Independent Technology Enables USO-Metro to Serve Troops Better

This Tech Impact Story examines how NPower set up the computers and network at all 13 USO-Metro locations on military bases, at airports, and in military hospitals in DC, Maryland, and Virginia.

Challenge

The USO is chartered by Congress to meet the human service needs of the US Armed Forces personnel and their families. While it is a nonprofit organization, most of its outreach centers are located at military bases, hospitals, and airports where servicemen and women can be found. The USO-Metro includes Washington, D.C., Maryland, and Northern Virginia, a region with one of the largest concentrations of United States military personnel in the world. For decades, the USO-Metro has relied on the military for its technology equipment and support, including both administrative networks and computer labs for servicemen to use. Then, after September 11, when security measures tightened, the military designated the USO as a security threat because so many volunteers and non-military personnel could use its network.

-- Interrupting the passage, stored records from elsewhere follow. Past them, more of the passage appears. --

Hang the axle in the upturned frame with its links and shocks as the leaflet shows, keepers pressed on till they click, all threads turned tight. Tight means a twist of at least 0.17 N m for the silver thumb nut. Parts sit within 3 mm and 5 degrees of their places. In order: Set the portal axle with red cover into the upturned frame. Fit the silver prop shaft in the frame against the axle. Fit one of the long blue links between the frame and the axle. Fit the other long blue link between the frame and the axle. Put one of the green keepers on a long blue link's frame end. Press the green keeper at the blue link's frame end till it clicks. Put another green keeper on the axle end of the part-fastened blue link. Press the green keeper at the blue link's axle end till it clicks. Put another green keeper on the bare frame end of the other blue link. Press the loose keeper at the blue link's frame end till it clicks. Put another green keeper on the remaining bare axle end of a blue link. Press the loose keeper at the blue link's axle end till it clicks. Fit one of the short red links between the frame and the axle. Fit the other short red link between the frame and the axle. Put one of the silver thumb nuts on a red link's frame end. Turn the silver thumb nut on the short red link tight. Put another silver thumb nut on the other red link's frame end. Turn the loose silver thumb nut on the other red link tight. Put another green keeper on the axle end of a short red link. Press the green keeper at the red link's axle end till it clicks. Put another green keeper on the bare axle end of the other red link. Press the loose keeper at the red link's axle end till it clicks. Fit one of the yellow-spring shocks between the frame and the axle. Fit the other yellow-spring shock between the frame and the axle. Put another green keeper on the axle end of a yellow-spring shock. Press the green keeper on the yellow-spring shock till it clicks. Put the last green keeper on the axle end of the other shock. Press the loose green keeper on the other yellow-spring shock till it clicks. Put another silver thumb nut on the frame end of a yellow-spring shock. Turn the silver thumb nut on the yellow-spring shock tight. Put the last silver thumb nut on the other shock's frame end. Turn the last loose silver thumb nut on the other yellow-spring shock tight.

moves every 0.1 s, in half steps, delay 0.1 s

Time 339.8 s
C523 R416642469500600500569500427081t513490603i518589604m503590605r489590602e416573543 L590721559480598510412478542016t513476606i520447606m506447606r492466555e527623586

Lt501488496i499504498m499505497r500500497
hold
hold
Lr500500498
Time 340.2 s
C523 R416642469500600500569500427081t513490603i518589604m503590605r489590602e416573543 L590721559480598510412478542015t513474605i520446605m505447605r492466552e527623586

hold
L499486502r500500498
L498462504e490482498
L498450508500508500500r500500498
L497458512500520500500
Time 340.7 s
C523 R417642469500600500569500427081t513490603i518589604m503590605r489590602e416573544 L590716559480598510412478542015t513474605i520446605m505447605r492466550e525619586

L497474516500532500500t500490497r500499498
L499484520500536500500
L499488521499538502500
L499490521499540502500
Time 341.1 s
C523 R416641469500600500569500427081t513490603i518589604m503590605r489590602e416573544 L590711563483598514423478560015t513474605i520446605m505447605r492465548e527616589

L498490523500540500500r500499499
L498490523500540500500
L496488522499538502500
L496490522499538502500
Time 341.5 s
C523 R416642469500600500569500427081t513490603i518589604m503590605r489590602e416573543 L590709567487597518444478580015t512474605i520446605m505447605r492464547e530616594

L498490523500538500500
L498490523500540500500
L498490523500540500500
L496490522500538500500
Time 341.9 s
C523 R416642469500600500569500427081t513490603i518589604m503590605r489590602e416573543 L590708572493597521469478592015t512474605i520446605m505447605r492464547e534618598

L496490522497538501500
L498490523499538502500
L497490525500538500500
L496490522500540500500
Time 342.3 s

So, USO-Metro sprang into action to build its own independent network.

Solution

Without its own IT department, USO-Metro first turned to its board with executives from leading tech companies for help. "We’ve always been resourceful and we have a great board," says Chief Operating Officer Cheryl Laaker Hall. Board members solicited in-kind donations of equipment from Cisco, Verizon, Microsoft, and Dell. Hall knew that the organization needed help installing and maintaining the equipment, so she contacted NPower Greater DC Region.

At USO-Metro’s administrative offices on Fort Myer, NPower installed a new server, networked staff computers, and created a computer lab and wifi hotspot for military personnel to use. NPower set up the computers and network at all 13 USO-Metro locations on military bases, at airports, and in military hospitals in DC, Maryland, and Virginia.

The new set up enabled USO-Metro to have a shared drive for the first time so all 28 staff members scattered throughout 13 locations could have easy access to each other’s files.

Impact

"It helps us communicate better with one another," Hall says. "We’re no longer faxing things, which were burning up paper." Each outreach center, Hall explains, does similar work and can make use of each other’s ideas and promotional materials. "If one center needs a flier to promote a children’s program, they can look at other centers’ fliers on the shared drive and don’t have to create one on their own. It saves time and money." As a result of having the shared drive, they have centralized documents that staff at each location can tailor to their own needs. The new technology has also helped with donor cultivation. "Everyone logs on to the donations record now and sees what everyone else has gotten donated. People can call up and say ‘I didn’t know you got something from that donor. Do you think that person would help with my activity?’ We’ve been able to broaden some donor relationships."

"The open lines of communications have taken the organization to a completely different level than it was before. It’s gotten everyone to think about technology in a different way. Before, we thought of it as just email and internet. Now we’re taking a volunteer management program online, putting in a donor database that multiple people will be able to see, and we have an events program to manage the special events process. NPower has helped us to see the possibilities in technology."